Дама улыбнулась Бернару и проехала. Барышня Дакс, изумленная и шокированная, схватила брата за руку:
– Бернар! Ты с ума сошел? С чего ты вздумал раскланиваться с этой… с этой кокоткой?
Бернар, рассерженный, огрызнулся:
– Отчего ты не скажешь прямо «девкой»! Кокотка? Это страшно шикарная женщина. Ее зовут Диана д'Арк…
Барышня Дакс пожала плечами: буржуазная кровь всех ее почтенных бабушек возмутилась в ней, наполнила ее отвращением и презрением.
– Мама была бы очень довольна, если б слыхала тебя! Где ты познакомился с этой тварью?
– Если тебя станут спрашивать, ты скажешь, что ничего не знаешь об этом.
Барышня Дакс сдержала резкое слово и повернулась спиной к рыжей Диане д'Арк, как поворачиваются спиной к куче грязи.
V
«Дакс и K°, торговля шелком»; социальное положение ясно из медной дощечки на двери, которая выходит на улицу Террай. Улица Террай, сумрачная и тусклая, стиснута между огромными уродливыми домами, липкими от сырости. За шершавыми, потемневшими от селитры и копоти стенами шелк отдыхает от путешествий. Его привозят издалека. Он родится в Сирии или Бруссе, на турецких полях, утыканных белыми минаретами и черными кипарисами, или в Персии, опоясанной заостренными утесами, или в кочевом Туркестане, или в китайском Кантоне, насквозь пропахшем дикой мятой, или на плоском берегу Голубой реки, которая кишит джонками, или среди японских долин, гармонично изрезанных ручьями и озерами. Жительницы Кантона, усыпанные украшениями из нефрита, женщины Срединного царства с крохотными ножками, жеманные мусмэ окружали его материнскими заботами, кормили листьями шелковицы, отогревали в особых плотно закрытых питомниках для шелковичных червей. Потом в шумных шелкопрядильнях его распутывали под небольшими проворными щетками в кипящей и проточной воде.

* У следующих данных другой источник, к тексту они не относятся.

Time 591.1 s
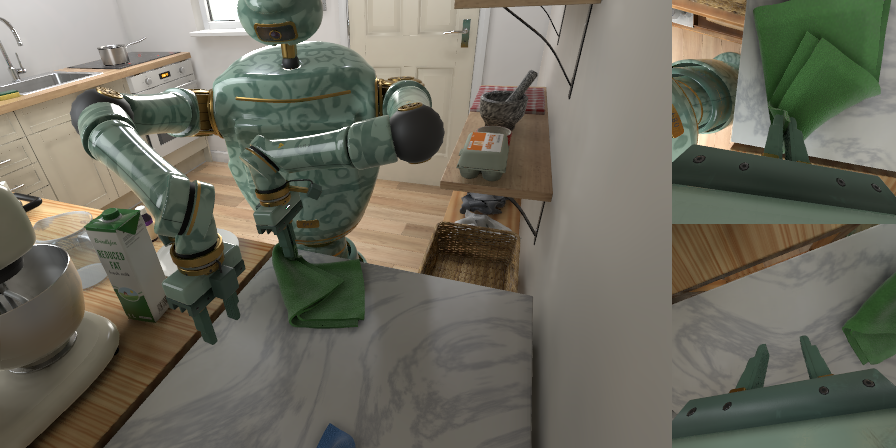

И шелковая пряжа цвета кокона – золотисто-желтая, водянисто-зеленая или белоснежная, – заплетенная мотками, веером, овалами, сложенная в пакеты с тысячью разных названий и тысячью разных форм, начинала свое медленное путешествие. Она плыла на сампанах по большим рекам, ее перегружали на шаланды в морских портах. Пузатые торговые суда и длинные пакетботы складывали ее в своих трюмах; локомотивы перевозили ее в бесчисленных вагонах. Она отдыхала в доках и складах; тряские грузовые автомобили укрывали ее под своим брезентом, – и вот наконец она спит в складе на улице Террай в ожидании новых будущих томлений – сучения, окраски, тканья, выделки.